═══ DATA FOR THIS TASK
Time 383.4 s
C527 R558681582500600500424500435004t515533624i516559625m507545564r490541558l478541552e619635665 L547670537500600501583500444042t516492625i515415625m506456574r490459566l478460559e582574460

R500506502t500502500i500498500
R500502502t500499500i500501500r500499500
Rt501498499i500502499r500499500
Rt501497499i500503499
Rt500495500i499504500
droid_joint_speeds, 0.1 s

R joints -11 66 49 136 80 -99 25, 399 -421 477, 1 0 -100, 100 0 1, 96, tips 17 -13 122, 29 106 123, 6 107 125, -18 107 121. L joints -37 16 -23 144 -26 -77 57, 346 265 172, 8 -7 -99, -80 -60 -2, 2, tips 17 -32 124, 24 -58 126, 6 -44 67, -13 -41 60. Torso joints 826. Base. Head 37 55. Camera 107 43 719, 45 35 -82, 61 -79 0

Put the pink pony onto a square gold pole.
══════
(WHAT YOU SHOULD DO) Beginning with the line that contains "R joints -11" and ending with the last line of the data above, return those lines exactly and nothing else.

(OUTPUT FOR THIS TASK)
R joints -11 66 49 136 80 -99 25, 399 -421 477, 1 0 -100, 100 0 1, 96, tips 17 -13 122, 29 106 123, 6 107 125, -18 107 121. L joints -37 16 -23 144 -26 -77 57, 346 265 172, 8 -7 -99, -80 -60 -2, 2, tips 17 -32 124, 24 -58 126, 6 -44 67, -13 -41 60. Torso joints 826. Base. Head 37 55. Camera 107 43 719, 45 35 -82, 61 -79 0

Put the pink pony onto a square gold pole.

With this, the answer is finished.